The pathological significance of ZIPK in the brain is less studied than that of DAPK1, likely due to differences in the expression patterns. DAPK1 is highly expressed at neuronal synapses, while ZIPK is mainly detected in brain endothelial cells according to previous research [9, 58]. ZIPK modulates endothelial cell contraction by phosphorylating the myosin light chain, thereby affecting the endothelium permeability important for maintaining BBB integrity [47]. The Evans blue assay demonstrated that Zipk+/− mice had less BBB leakage compared with WT mice after brain injury (Fig. 6I), which is consistent with the protection of endothelial-induced deletion of ZIPK against ischemia–reperfusion damage in mice [9]. Since ZIPK was globally downregulated in Zipk+/− mice, we could not exclude the possibility that the preservation of BBB integrity was caused by reduced expression of ZIPK in the endothelium. Apart from characterizing neurite markers directly linked to neuronal survival, we have also analyzed the activation of glial cells in the mouse models, although there was no evident colocalization between ZIPK and GFAP or Iba1 (Fig. 1E). Activation of astrocytes and microglia is an acute and widespread response toward TBI-induced brain damage in the injury area [59]. The breakdown of BBB also exacerbates glial activation by recruiting neutrophils and other immune factors to the injury site, all of which contribute to the focal inflammatory response in TBI [60, 61]. We observed a considerable decrease in GFAP levels (Fig. 6G), and a descending trend in Iba1 signals in Zipk+/− mice after CCI injury. We hypothesize that the attenuation of glial activation after ZIPK knockdown might be attributed to indirect mechanisms such as reduced neuronal damage or BBB breakdown in Zipk+/− mice.

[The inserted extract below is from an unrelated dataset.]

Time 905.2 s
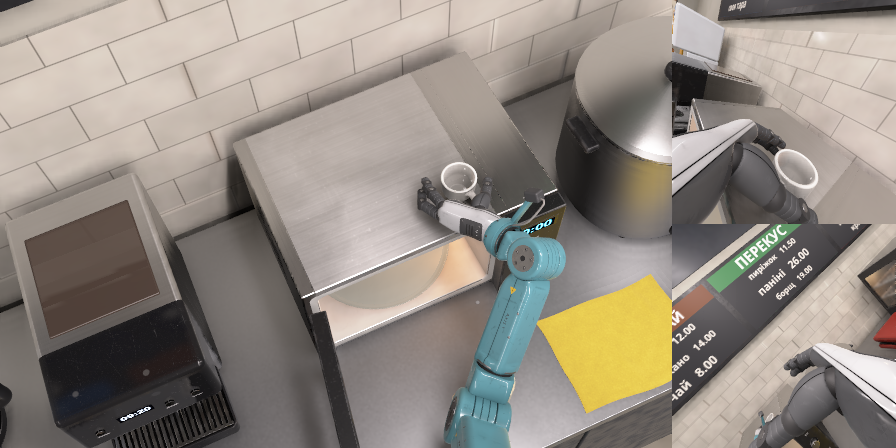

TBI is known to cause short-term and long-lasting behavioral impairments including motor and sensory deficits and neurocognitive sequelae [62, 63]. Anxiety-like behavior and memory dysfunction are two common phenotypes in rodent TBI models [64]. Zipk haploinsufficiency ameliorated TBI-induced anxiety-like phenotype by increasing the exploratory behavior in the open field test (Fig. 7A–D). There was also a moderate but significant improvement in spatial learning and memory behavior in Zipk+/−-TBI mice (Fig. 7E–I). The cognitive recovery is accompanied by a reduction in neuronal loss and the restoration of dendritic and axonal integrity. The beneficial effect of Zipk haploinsufficiency on CCI-induced behavioral impairments is similar to the effect of DAPK1 knockout on long-term cognitive dysfunction in a weight-drop TBI model [21]. We performed analyses for up to 16 days after TBI in the present study, whereas we assessed behavioral phenotypes at 3.5 and 5 months after TBI in the previous study [21]. In the HS38 treatment experiment, we pretreated the mice with ZIPK inhibitor once and determined the efficacy in the acute phase after injury (2 days). HS38 is able to suppress DAPK1 due to the highly homologous kinase domains in DAPK family proteins. Besides, DAPK1 is upregulated after TBI. Although the data from Zipk+/− mice and ZIPK knockdown cells support that partial deletion of ZIPK effectively ameliorated neuronal loss and cognitive impairment, we cannot exclude the potential contribution of DAPK1 inhibition by HS38 in the inhibitor treatment experiments. Further studies are needed to dissect the distinct role of DAPK1 and ZIPK in the pathogenesis of TBI. The long-term effects of ZIPK downregulation or kinase inhibition on TBI-induced cognitive dysfunction warrants further analysis. Notably, Zipk+/− mice performed identically to WT mice in all the behavioral tests, indicating that Zipk haploinsufficiency is unlikely to negatively affect the overall neurological function, which aligns well with the comparable brain morphology and body size between two genotypes. Thus, Zipk haploinsufficiency or conditional knockout could be a viable approach for investigating the pathophysiological role of ZIPK in neurological disorders [30]. Besides, considering the vital function of ZIPK in non-neuronal cells, strategies for the targeted delivery of highly selective ZIPK inhibitors are needed for TBI treatment in the future.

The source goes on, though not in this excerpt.